The office had no receptionist except for the com. “Uncle Phil, it’s me,” Philly Klinger said. “I’m here with the investigators I told you about.”
Jared turned away from the com screen, gave Janina a conspiratorial glance, and jerked his head back to the entrance. “Tech Mauer,” he said formally, extracting the envelope containing the smears they’d taken at Klinger’s farm, “please take these to the fourth-floor laboratory for further testing.”
His eyes dropped to the bulge in her jacket. He didn’t expect the kitten to behave much longer either.

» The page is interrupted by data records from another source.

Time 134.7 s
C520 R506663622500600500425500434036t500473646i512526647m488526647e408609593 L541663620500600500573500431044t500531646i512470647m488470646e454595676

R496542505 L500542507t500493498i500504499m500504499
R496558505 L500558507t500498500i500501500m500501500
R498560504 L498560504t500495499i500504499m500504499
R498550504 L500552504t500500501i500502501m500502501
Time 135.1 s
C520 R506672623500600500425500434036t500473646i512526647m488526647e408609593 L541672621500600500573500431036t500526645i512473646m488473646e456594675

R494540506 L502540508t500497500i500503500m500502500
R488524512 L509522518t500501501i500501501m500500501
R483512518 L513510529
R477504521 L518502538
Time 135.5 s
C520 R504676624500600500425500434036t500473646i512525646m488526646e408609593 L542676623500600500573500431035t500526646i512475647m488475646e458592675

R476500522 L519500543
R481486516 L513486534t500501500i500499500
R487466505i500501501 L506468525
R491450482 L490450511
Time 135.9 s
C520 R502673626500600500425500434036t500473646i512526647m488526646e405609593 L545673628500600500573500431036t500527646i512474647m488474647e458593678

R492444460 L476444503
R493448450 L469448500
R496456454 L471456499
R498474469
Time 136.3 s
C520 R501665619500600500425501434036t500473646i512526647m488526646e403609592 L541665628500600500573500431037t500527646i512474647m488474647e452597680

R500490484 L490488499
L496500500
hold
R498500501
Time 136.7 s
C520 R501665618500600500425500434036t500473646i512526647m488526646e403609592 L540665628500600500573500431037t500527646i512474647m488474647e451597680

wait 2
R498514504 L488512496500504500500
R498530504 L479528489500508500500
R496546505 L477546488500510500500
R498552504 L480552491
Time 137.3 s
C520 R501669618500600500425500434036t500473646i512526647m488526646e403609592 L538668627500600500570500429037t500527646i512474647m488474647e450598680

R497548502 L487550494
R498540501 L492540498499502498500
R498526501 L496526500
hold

“Aye aye, Dr. Vlast,” Janina said with the sort of salute hardly anyone ever used on a civilian ship these days except for formal occasions. She was fairly certain there would be a video com recording their movements and conversations, however, and she wanted to make everything look official and aboveboard.

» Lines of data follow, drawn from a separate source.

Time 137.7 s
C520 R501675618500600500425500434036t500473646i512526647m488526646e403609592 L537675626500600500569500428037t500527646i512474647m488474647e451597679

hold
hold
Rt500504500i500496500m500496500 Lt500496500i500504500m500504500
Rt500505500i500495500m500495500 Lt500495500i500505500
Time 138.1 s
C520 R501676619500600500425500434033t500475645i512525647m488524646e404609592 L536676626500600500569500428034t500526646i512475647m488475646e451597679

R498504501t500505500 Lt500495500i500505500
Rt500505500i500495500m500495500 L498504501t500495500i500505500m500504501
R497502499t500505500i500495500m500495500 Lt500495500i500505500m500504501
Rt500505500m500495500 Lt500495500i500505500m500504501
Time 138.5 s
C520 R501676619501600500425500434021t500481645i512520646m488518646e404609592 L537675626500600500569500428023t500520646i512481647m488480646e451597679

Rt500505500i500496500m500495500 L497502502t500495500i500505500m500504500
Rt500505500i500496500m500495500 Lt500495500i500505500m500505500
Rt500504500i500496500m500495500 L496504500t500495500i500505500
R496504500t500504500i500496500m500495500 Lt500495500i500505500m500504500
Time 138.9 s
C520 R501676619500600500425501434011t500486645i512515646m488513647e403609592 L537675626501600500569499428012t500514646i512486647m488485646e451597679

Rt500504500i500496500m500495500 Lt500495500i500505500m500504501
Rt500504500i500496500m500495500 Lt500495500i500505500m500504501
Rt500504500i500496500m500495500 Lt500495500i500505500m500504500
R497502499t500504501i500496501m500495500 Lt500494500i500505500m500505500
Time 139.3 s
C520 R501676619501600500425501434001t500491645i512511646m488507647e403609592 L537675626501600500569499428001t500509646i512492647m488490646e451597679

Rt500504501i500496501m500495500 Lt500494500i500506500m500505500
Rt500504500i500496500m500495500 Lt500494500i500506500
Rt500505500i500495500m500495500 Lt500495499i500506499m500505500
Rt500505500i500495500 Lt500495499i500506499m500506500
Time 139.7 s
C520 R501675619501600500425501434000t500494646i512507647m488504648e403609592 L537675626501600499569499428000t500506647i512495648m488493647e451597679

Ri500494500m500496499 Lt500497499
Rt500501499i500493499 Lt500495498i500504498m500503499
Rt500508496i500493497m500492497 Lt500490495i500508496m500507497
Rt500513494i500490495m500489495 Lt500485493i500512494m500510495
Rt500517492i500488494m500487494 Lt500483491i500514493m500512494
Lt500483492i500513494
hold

Before she had taken three steps, the door opened and Jared and Philly Klinger were admitted to the councilman’s inner sanctum. As if he knew the coast was clear, the kitten in her pocket hooked his claws into her uniform shirt and pulled himself up and out, then raced past the lifts, to the exit she assumed led to the stairway. He clawed at the door and mewed but she bent down to stroke him and said, “No, little one. You can’t be loose in this building. Come with me now.”

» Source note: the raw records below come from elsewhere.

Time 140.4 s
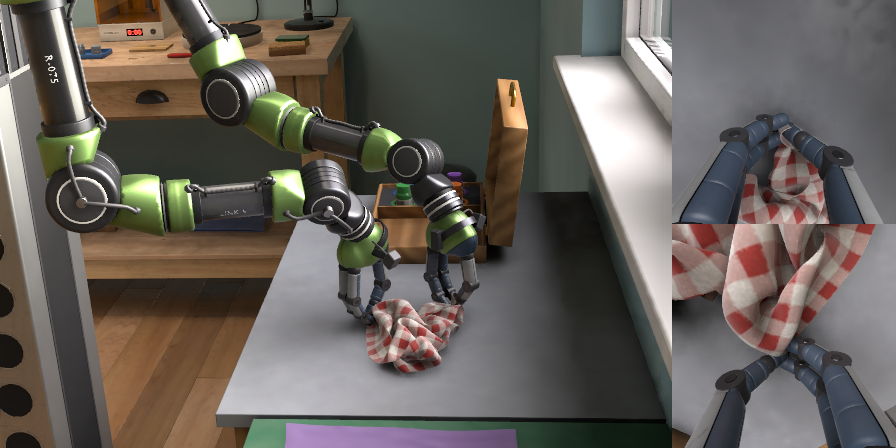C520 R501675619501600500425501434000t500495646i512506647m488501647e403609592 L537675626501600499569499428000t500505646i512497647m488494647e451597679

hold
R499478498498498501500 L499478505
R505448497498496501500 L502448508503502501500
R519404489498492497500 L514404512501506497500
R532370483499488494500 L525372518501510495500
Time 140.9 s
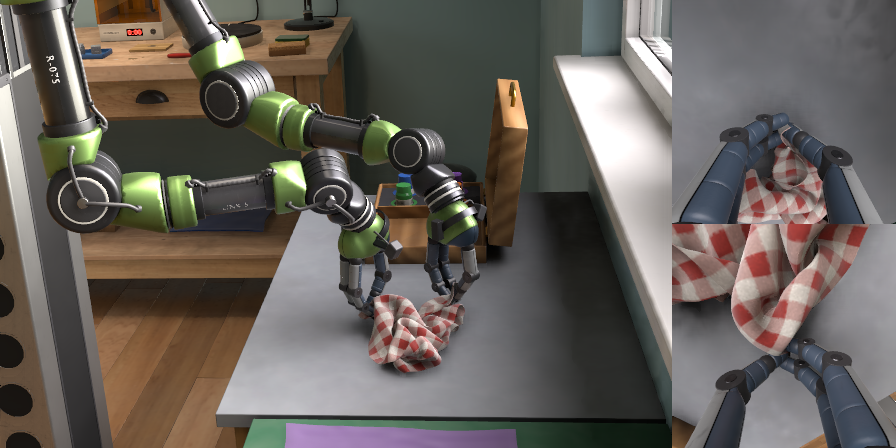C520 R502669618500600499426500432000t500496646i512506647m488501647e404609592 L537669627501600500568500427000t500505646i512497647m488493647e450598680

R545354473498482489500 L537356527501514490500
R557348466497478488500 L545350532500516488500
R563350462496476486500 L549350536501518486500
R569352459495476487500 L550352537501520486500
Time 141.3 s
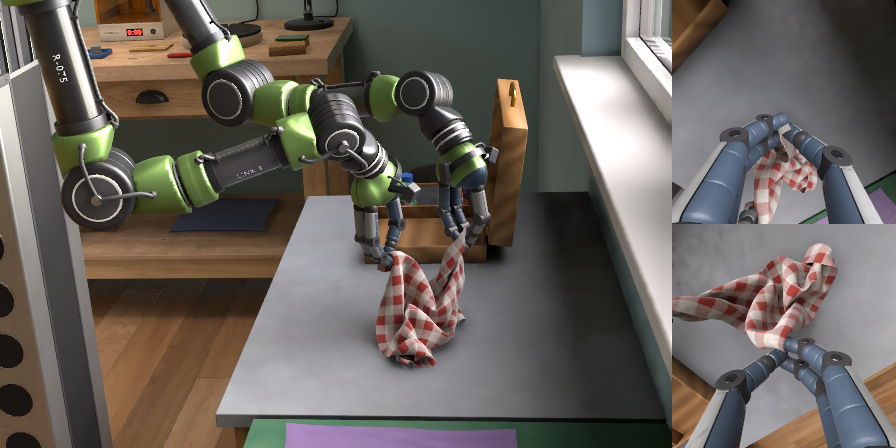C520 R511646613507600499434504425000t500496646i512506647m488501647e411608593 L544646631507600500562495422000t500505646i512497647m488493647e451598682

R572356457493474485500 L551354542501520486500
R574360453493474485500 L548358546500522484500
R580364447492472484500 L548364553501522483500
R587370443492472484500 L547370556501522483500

She pressed the button for the lift and waited. And waited. And waited longer still, trying to coax the kitten to return to her all the while. He danced out of range every time she tried to grab him. Then she heard the sound of feet running in the stairwell, followed by something that sounded almost like the patter of raindrops, except that it was going up.
The kitten pawed at the door, turning his head to look at her, cuing her to open it, but she didn’t. She had no idea what was happening on the stairs, but this little fellow didn’t need to be in the middle of it. She continued trying to catch him but he zipped under her hand just as she was about to grab him. This cat might not be psychic, as Ponty claimed, but he almost seemed able to teleport.
Beneath her, in spite of what she was sure was considerable soundproofing, she heard raised voices and then more clearly, voices from the staircase following the pattering.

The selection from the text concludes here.